A Joanna Briggs Institute Framework Approach to Shared Decision Making in End‐of‐Life
Aim To implement shared decision‐making (SDM) through a patient decision aid (PtDA) for the initiation of palliative care (PC) in end‐of‐life (EOL) cancer patients. Methodology A comprehensive Scoping Review was conducted on SDM in PubMed, CINAHL and PsycInfo. An evidence‐based implementation of PtDAs was created using the Joanna Briggs Institute framework, which followed rigorous pillars: (1) context, (2) facilitation and (3) evaluation. Results Fifteen studies were identified and categorised into (1) Implementation characteristics and (2) Strategies for implementing SDM in terminally ill cancer patients. SDM should consider the decision‐making location, optimal timing, participants and decision type. Strategies include professional training, PtDAs and implementation programmes. A PtDA implementation protocol in video format for deciding to initiate PC is proposed, following International Patient Decision Aid Standards (IPDAS) and Clinical Practice Guidelines (CPG). Conclusions SDM implementation should be guided by evidence‐based methodological models justifying and structuring its execution, especially in complex and interdisciplinary contexts. National or international frameworks facilitate the adoption of health innovations, such as PtDAs, benefiting patients and improving their usage. Practice Implications SDM is not just a concept but an important approach to the Care of cancer patients at EOL, enhancing patient satisfaction and improving care quality.
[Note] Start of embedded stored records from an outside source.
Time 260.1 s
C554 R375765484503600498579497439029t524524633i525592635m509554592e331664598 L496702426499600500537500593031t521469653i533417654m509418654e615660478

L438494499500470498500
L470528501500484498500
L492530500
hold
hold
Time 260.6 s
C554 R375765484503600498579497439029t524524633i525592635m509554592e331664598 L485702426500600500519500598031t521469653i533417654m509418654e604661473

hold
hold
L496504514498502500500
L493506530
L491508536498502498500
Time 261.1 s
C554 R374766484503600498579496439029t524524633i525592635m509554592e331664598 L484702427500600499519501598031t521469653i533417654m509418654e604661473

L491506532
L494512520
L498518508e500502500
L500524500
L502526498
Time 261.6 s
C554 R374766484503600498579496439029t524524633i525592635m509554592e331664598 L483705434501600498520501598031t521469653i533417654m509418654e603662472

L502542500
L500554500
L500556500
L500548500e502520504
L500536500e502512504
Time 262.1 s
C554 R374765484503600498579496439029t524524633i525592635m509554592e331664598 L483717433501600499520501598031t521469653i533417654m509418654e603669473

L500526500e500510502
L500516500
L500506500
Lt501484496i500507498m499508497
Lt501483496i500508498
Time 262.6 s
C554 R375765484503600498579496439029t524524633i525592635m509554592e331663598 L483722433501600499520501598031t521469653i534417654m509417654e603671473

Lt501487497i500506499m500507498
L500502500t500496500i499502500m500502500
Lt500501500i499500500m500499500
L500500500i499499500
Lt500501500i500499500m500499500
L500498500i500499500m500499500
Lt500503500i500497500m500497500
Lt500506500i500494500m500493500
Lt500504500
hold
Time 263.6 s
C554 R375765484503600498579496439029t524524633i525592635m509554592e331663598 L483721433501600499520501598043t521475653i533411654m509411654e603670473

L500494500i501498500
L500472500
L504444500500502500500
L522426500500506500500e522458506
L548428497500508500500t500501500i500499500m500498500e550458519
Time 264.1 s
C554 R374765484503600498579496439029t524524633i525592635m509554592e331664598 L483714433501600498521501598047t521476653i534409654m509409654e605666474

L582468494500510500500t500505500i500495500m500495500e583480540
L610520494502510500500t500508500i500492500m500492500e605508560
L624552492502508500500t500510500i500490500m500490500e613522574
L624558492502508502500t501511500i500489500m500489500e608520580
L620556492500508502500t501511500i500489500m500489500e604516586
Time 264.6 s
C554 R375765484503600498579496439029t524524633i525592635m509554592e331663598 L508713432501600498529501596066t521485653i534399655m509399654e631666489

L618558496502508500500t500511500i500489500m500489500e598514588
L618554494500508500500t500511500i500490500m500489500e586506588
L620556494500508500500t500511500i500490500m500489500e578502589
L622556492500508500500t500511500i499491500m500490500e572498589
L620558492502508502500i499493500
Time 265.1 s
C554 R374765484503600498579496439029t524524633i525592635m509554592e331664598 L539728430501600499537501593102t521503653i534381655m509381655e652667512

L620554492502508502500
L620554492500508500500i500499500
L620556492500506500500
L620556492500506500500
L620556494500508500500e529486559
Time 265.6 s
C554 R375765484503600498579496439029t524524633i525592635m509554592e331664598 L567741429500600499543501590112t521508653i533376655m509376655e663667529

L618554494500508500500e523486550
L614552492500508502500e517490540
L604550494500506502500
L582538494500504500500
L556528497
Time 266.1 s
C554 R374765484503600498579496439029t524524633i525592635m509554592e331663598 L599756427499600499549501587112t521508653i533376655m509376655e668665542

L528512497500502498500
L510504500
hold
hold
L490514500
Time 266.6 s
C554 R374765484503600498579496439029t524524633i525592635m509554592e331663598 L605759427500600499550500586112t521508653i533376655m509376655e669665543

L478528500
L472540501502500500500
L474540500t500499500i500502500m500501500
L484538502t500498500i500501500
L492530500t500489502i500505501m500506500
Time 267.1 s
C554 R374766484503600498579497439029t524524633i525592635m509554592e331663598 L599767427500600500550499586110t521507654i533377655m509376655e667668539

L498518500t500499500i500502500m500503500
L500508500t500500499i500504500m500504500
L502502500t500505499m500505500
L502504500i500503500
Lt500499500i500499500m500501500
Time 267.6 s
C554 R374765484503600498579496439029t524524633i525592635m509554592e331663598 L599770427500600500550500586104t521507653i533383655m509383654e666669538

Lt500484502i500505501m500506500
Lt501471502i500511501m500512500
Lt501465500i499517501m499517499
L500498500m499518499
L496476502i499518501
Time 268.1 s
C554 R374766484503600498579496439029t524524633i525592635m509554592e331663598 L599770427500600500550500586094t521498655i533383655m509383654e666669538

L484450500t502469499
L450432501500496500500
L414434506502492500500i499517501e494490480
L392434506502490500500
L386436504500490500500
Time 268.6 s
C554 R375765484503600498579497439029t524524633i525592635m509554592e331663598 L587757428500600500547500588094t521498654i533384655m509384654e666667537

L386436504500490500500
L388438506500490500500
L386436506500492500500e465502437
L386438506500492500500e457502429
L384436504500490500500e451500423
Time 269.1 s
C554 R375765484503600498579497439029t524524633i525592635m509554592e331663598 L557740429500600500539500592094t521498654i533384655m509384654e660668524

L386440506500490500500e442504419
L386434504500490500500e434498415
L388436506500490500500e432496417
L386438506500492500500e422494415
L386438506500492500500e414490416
The success and sustainability of SDM hinge on the fundamental aspects of staff training, interdisciplinary collaboration and ongoing evaluation. The lack of specific aid in Spanish underscores the immediate need for local development. Further research is needed in this area, as most reviewed studies did not measure SDM effectiveness in diverse hospital settings. Patient or Public Contribution This proposal was developed based on the experience and input of the nursing staff from the healthcare service where it is intended to be implemented.